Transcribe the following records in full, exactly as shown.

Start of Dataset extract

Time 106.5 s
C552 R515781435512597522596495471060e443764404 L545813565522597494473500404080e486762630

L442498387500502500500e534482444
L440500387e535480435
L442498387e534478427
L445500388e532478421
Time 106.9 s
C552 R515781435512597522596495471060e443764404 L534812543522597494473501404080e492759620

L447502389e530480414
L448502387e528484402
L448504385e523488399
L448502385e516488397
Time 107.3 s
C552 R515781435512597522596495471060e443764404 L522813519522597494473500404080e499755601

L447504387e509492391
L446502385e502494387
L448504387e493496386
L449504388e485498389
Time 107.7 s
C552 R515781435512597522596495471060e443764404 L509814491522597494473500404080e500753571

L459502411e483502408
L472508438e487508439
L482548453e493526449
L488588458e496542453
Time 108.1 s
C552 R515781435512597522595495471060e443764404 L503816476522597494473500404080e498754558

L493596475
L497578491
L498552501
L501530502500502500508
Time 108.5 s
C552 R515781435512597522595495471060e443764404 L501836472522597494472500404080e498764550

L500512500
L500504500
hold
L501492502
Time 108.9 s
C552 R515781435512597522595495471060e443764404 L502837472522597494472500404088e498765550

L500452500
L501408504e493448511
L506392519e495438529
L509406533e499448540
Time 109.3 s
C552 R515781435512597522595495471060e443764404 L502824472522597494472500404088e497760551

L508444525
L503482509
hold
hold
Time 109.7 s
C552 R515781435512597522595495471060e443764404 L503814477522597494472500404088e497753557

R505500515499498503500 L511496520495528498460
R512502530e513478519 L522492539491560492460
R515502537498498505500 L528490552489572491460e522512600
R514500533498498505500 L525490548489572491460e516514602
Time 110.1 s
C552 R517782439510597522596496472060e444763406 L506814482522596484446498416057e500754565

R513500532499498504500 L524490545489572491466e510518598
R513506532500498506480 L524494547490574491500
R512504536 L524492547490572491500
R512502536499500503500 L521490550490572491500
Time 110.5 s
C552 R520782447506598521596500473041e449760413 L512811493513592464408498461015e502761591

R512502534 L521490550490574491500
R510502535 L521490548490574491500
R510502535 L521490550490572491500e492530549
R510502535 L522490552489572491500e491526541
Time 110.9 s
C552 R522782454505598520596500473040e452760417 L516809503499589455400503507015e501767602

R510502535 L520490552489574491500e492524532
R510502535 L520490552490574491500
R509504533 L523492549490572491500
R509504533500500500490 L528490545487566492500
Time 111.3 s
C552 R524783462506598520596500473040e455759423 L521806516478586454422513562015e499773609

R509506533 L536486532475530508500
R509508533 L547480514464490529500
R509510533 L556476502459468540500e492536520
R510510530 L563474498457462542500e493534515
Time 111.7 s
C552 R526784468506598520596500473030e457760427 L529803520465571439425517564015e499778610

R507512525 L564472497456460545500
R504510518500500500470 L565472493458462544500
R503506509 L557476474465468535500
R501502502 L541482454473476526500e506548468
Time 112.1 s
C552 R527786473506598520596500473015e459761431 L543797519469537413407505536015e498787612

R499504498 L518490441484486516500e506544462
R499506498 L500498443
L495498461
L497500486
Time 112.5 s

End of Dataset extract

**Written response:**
Time 106.5 s
C552 R515781435512597522596495471060e443764404 L545813565522597494473500404080e486762630

L442498387500502500500e534482444
L440500387e535480435
L442498387e534478427
L445500388e532478421
Time 106.9 s
C552 R515781435512597522596495471060e443764404 L534812543522597494473501404080e492759620

L447502389e530480414
L448502387e528484402
L448504385e523488399
L448502385e516488397
Time 107.3 s
C552 R515781435512597522596495471060e443764404 L522813519522597494473500404080e499755601

L447504387e509492391
L446502385e502494387
L448504387e493496386
L449504388e485498389
Time 107.7 s
C552 R515781435512597522596495471060e443764404 L509814491522597494473500404080e500753571

L459502411e483502408
L472508438e487508439
L482548453e493526449
L488588458e496542453
Time 108.1 s
C552 R515781435512597522595495471060e443764404 L503816476522597494473500404080e498754558

L493596475
L497578491
L498552501
L501530502500502500508
Time 108.5 s
C552 R515781435512597522595495471060e443764404 L501836472522597494472500404080e498764550

L500512500
L500504500
hold
L501492502
Time 108.9 s
C552 R515781435512597522595495471060e443764404 L502837472522597494472500404088e498765550

L500452500
L501408504e493448511
L506392519e495438529
L509406533e499448540
Time 109.3 s
C552 R515781435512597522595495471060e443764404 L502824472522597494472500404088e497760551

L508444525
L503482509
hold
hold
Time 109.7 s
C552 R515781435512597522595495471060e443764404 L503814477522597494472500404088e497753557

R505500515499498503500 L511496520495528498460
R512502530e513478519 L522492539491560492460
R515502537498498505500 L528490552489572491460e522512600
R514500533498498505500 L525490548489572491460e516514602
Time 110.1 s
C552 R517782439510597522596496472060e444763406 L506814482522596484446498416057e500754565

R513500532499498504500 L524490545489572491466e510518598
R513506532500498506480 L524494547490574491500
R512504536 L524492547490572491500
R512502536499500503500 L521490550490572491500
Time 110.5 s
C552 R520782447506598521596500473041e449760413 L512811493513592464408498461015e502761591

R512502534 L521490550490574491500
R510502535 L521490548490574491500
R510502535 L521490550490572491500e492530549
R510502535 L522490552489572491500e491526541
Time 110.9 s
C552 R522782454505598520596500473040e452760417 L516809503499589455400503507015e501767602

R510502535 L520490552489574491500e492524532
R510502535 L520490552490574491500
R509504533 L523492549490572491500
R509504533500500500490 L528490545487566492500
Time 111.3 s
C552 R524783462506598520596500473040e455759423 L521806516478586454422513562015e499773609

R509506533 L536486532475530508500
R509508533 L547480514464490529500
R509510533 L556476502459468540500e492536520
R510510530 L563474498457462542500e493534515
Time 111.7 s
C552 R526784468506598520596500473030e457760427 L529803520465571439425517564015e499778610

R507512525 L564472497456460545500
R504510518500500500470 L565472493458462544500
R503506509 L557476474465468535500
R501502502 L541482454473476526500e506548468
Time 112.1 s
C552 R527786473506598520596500473015e459761431 L543797519469537413407505536015e498787612

R499504498 L518490441484486516500e506544462
R499506498 L500498443
L495498461
L497500486
Time 112.5 s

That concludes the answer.